When we talk about protolanguage, it is typically in the singular. The name of this conference series is Exhibit A here, but also e.g. the authoritative Oxford Handbook of Language Evolution talks about “the protolanguage” (Tallerman, 2012, my emphasis). This leads us to imagine a single protolanguage being spoken (or signed or mimed or whatever) at some point in prehistory. At most we imagine multiple successive stages of more and more advanced protolanguages (e.g. Jackendoff & Wittenberg, 2014, Author, submitted a).
But rarely has the likely diversity of protolanguages been considered. A literature search for “protolanguages” in the plural mainly returns results referring to the proto-forms ancestral to modern language families (proto-Indoeuropean, etc.); see Robbeets et al. (2020) for an example. There are rare exceptions referring to plural protolanguages in the sense used at this conference (e,g, Donald, 1999, Dowman, 2008) but they still do not have diversity in focus.
Is there any reason to believe that linguistic diversity in the world was any less in prehistory than it is today? The answer to that question depends on whether the forces driving linguistic diversification were operative already at the protolinguistic stage. If two groups speaking the same language get separated, their dialects will gradually drift apart over time until mutual intelligibility is lost, the linguistic equivalent of genetic drift in biology; this must have been operative for as long as we had conventionalized language at all. Differential language contact can also cause language change, with different subgroups accumulating different loanwords etc. In this way, diversity begets more diversity, and this would have been operative as soon as some diversity was present. Finally, if language is used as a marker of group identity, a group may intentionally steer their way of speaking away from the neighbors’. This requires a level of meta-linguistic awareness that need not have been present from the beginning.
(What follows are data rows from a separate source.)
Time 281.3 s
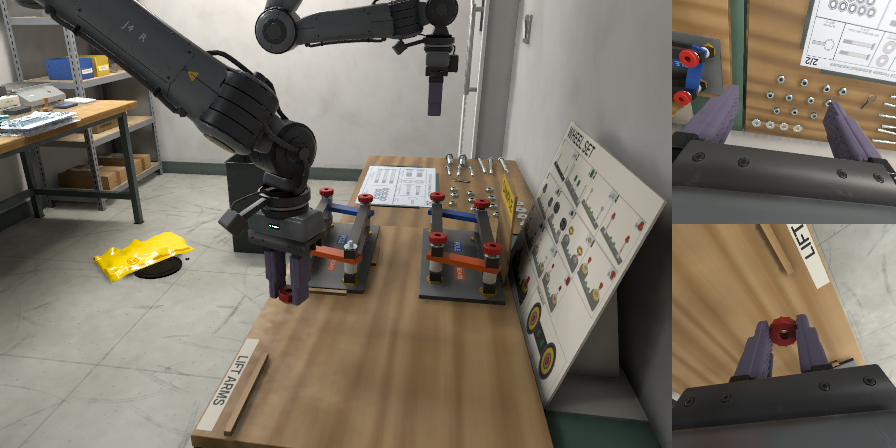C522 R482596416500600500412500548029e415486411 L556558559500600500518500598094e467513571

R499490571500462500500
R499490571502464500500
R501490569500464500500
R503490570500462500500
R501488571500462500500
But even without the latter force, linguistic drift and language contact would have been quite sufficient to drive diversity among protolanguages. And even in the absence of synchronic diversity, linguistic drift would create diachronic diversity: over a millennium or so, a modern language changes beyond intelligibility, and across 10,000 years it changes beyond recognition even at the family level. Even if we assume for the sake of the argument that protolanguage was a single lineage, every 1,000 years what is spoken deserves to be called a new language.
A single lineage is, however, extremely unlikely. From the dawn of language, people have spread out over multiple continents, far out of touch with each other. Protolanguages must have diverged. But populations were sparse, estimates for world population at relevant times are typically below one million, sometimes well below (e.g. Huff et al. 2010), living in small tribes. From such numbers, a rough order-of-magnitude estimate of the total number of protolanguages ever spoken can be calculated (Author, submitted b). With any reasonable assumptions, the number is huge, much larger than current linguistic diversity.
References
Donald, M. (1999). Preconditions for the evolution of protolanguages. In M. C. Corballis & S. E. G. Lea (Eds.), The descent of mind: Psychological perspectives on hominid evolution (p. 138–154). Oxford University Press.
Dowman, M. (2008) The Nature of Words in Human Protolanguages: It’s Not a Holophrastic-Atomic Meanings Dichotomy. Artificial Life 14:4, 445-465
Huff, Chad D., Jinchuan Xing, Alan R. Rogers, David Witherspoon, Lynn B. Jorde. (2010) Mobile elements reveal small population size in the ancient ancestors of Homo sapiens. Proceedings of the National Academy of Sciences, 107 (5) 2147-2152
Jackendoff, R & Wittenberg, E (2014) ‘What can you say without syntax? A hierarchy of grammatical complexity’, in Newmeyer, F J & Preston, L B Measuring grammatical complexity Oxford Univ Press
Robbeets, M., Janhunen, J., Savelyev, A., & Korovina, E. (2020). The homelands of the individual Transeurasian proto-languages. In M. Robbeets, & A. Savelyev (Eds.), The Oxford guide to the Transeurasian languages (pp. 753-771). Oxford: Oxford University Press. doi:10.17617/2.3230623.
Tallerman, M (2012) Protolanguage. In Gibson & Tallerman (eds) Oxford Handbook of Language Evolution. Oxford: Oxford Univ Press.